In the second study, 30-60 minutes and 24 hours after removal of the plaster the animals showed moderate erythema. Very slight oedema were observed 24 hours after removal of the plaster. 48 and 72 hours after removal of the plaster the animals showed very slight up to well defined erythema. 7 days after removal of the plaster all irritations were reversed.

Based on the results of these studies, it is concluded that the test substance is not irritating to skin. The substance does not meet the CLP criteria for classification on the basis of the effects noted.

 

Eye irritation.

The acute eye irritation study of the test item Gelb Sulfato was performed in New Zealand White rabbits. The irritation effect of the test item was evaluated according to the Draize method. The study was performed in accordance with the study plan, the OECD Guideline for Testing of Chemicals No. 405, Directive 2004/73/EEC B.5 and the Principles of Good Laboratory Practice (GLP) and is reported with a GLP certificate. The test item was placed into the conjunctival sac of left eye of each animal. The untreated right eye served as control. 0.1 g of the test item was used for the study in pure state, as a single dose. The eyes of the test animals were not washed out after the application of test item. The eyes were examined at 1, 24, 48, 72 hours then one week after the application.

One hour after the single application of test item Gelb Sulfato into the eye of the rabbits redness and increased discharge were observed in the eye of the test animals within the first 3 days after test substance administration. There were no effects observed in the cornea, iris and conjunctival chemosis during the study period. 72 hour after the application in two cases slight redness were found, one animal became fully symptom-free by this time. 1 week after treatment the study was terminated, since no primary irritation symptoms occurred.

During the study the control eyes of animals were symptom-free.  General state and the behaviour of animals were normal throughout the study period.

There were no notable body weight changes during the contact and observation period.

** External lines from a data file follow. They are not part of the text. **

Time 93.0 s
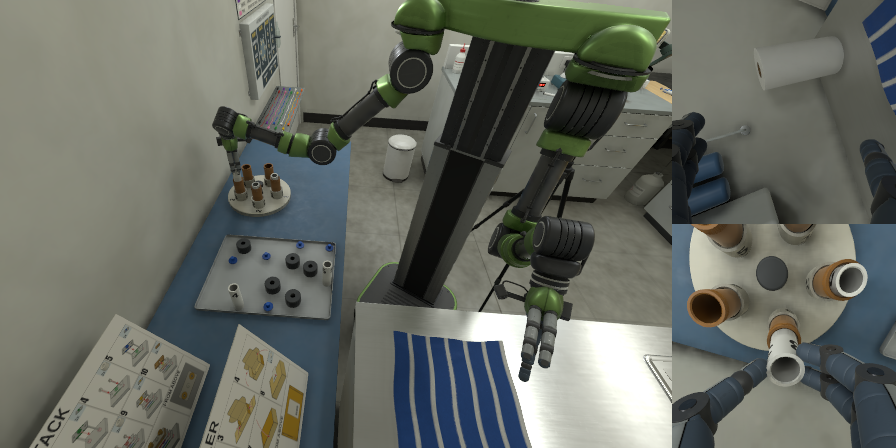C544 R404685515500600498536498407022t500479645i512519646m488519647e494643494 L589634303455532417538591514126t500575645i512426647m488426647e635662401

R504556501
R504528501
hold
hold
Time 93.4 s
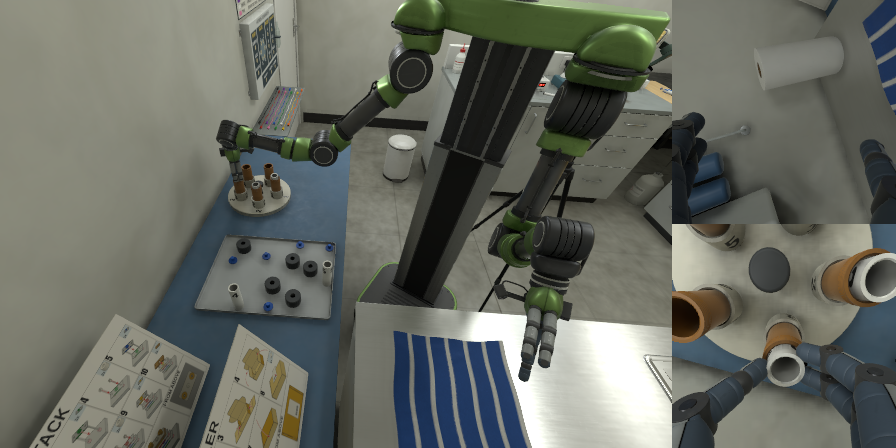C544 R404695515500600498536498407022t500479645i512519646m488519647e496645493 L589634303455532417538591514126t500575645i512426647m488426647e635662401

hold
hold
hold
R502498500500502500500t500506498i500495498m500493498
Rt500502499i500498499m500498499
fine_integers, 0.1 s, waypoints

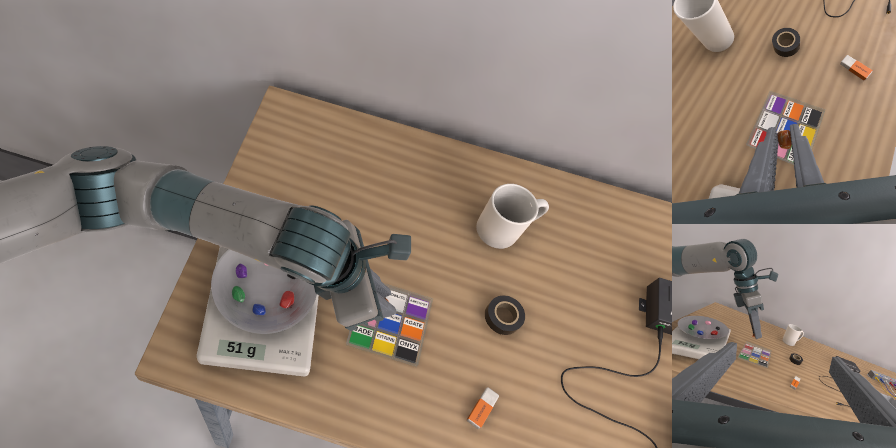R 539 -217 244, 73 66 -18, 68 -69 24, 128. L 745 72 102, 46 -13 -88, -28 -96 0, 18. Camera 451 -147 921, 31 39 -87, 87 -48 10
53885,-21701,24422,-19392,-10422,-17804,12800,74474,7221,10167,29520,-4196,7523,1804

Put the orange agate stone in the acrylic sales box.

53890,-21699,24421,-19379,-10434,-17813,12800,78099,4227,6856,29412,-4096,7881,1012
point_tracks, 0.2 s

Justification for classification or non-classification

The above studies have all been ranked reliability 1 according to the Klimisch et al system. This ranking was deemed appropriate because the studies were conducted to GLP an in compliance with agreed protocols. Sufficient dose ranges and numbers are detailed; hence it is appropriate for use based on reliability and animal welfare grounds.

The above results triggered no classification under the Dangerous Substance Directive (67/548/EEC) and the CLP Regulation (EC No 1272/2008). No classification for irritation effects is therefore required.